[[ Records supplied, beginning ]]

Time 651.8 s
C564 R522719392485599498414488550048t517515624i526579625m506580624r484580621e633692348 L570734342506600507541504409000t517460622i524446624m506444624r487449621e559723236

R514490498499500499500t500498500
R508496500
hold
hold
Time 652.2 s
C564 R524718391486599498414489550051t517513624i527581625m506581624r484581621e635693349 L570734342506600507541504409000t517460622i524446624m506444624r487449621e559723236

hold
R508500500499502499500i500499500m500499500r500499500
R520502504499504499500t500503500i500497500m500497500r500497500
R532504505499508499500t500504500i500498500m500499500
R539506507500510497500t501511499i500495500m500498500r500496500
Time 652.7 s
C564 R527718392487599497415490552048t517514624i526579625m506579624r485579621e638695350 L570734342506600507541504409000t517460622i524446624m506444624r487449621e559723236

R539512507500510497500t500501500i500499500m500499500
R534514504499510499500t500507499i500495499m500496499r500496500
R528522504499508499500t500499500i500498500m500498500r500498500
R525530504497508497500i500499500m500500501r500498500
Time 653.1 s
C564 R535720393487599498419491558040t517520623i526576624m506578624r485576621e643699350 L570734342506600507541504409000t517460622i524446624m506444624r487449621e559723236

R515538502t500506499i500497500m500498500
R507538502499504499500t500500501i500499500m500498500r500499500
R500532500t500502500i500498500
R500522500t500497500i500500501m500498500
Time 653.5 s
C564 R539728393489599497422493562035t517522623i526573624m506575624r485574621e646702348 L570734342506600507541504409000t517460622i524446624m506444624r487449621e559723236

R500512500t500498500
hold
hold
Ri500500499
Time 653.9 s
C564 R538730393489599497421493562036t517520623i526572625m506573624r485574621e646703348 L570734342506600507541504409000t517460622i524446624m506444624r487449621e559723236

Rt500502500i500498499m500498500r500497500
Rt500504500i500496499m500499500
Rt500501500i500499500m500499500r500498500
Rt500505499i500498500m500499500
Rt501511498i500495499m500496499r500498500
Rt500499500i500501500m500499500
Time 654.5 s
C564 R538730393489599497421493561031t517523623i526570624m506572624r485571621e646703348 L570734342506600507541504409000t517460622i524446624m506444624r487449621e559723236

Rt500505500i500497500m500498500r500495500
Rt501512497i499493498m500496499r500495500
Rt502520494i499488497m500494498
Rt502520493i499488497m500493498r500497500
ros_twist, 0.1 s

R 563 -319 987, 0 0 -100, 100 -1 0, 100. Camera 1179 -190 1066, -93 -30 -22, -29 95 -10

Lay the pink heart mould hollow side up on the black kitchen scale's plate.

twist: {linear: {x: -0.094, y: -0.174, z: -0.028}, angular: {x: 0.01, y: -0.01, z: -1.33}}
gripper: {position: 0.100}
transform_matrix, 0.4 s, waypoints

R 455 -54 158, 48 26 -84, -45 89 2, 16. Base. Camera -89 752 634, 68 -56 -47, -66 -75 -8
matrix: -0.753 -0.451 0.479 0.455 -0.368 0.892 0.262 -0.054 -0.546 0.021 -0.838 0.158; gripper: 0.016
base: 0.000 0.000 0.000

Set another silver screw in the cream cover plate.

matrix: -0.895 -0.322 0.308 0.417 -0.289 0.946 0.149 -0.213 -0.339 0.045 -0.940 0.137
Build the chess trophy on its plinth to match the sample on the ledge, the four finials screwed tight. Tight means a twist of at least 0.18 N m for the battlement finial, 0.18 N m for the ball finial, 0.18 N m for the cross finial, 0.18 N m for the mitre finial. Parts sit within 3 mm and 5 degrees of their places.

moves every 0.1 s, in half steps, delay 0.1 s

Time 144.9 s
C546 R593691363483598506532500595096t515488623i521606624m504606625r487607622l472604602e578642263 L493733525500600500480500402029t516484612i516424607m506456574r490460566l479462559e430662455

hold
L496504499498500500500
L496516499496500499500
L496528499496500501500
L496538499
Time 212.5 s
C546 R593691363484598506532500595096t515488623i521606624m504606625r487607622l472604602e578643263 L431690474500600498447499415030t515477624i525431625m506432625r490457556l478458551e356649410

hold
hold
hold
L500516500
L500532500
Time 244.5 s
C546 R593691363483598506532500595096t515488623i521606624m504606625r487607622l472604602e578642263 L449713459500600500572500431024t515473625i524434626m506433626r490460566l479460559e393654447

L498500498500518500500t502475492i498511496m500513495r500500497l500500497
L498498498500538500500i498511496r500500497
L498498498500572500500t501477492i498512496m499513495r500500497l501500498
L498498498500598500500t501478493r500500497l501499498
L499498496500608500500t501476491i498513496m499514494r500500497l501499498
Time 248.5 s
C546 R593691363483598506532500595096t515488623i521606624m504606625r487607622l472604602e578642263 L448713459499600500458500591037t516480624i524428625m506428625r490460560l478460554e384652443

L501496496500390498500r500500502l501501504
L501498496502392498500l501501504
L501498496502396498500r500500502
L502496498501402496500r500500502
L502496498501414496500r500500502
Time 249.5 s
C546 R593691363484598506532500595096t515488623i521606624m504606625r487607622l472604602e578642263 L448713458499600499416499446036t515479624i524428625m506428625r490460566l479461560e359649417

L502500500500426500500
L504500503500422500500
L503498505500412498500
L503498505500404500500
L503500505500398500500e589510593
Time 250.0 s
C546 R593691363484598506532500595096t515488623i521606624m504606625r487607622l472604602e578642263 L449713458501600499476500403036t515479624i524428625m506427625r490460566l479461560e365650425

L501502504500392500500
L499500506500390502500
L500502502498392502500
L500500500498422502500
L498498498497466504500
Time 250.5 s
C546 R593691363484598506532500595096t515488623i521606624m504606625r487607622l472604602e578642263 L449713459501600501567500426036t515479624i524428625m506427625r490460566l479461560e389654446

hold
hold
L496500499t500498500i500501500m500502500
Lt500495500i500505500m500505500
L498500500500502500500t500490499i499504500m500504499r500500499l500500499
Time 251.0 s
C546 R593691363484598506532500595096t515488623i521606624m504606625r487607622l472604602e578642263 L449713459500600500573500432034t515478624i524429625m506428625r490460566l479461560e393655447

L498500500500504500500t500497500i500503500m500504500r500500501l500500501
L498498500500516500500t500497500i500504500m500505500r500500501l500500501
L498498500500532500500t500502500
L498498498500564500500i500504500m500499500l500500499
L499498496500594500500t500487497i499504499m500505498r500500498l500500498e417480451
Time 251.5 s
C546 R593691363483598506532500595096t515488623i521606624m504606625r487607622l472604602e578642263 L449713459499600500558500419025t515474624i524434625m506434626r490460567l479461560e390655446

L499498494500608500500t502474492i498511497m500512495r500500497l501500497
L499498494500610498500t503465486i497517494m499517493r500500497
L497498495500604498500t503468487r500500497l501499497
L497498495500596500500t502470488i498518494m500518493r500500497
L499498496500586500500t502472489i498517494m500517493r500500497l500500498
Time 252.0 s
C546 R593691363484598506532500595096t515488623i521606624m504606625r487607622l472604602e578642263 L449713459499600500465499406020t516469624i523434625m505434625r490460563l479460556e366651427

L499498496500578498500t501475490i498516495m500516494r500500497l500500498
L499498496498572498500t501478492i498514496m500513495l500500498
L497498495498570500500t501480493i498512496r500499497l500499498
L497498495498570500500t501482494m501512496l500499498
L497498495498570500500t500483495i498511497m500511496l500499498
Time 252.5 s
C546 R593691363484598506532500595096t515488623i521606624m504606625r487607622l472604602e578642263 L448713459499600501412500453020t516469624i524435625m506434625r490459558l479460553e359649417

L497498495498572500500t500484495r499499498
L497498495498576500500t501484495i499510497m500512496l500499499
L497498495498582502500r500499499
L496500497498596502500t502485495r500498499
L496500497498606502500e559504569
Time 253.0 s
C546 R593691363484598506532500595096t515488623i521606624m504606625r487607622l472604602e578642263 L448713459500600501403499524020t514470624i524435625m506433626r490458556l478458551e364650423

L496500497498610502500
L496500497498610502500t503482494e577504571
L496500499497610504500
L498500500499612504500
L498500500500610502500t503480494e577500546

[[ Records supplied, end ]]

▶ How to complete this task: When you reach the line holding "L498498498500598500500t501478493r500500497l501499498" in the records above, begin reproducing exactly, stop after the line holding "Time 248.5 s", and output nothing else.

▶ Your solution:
L498498498500598500500t501478493r500500497l501499498
L499498496500608500500t501476491i498513496m499514494r500500497l501499498
Time 248.5 s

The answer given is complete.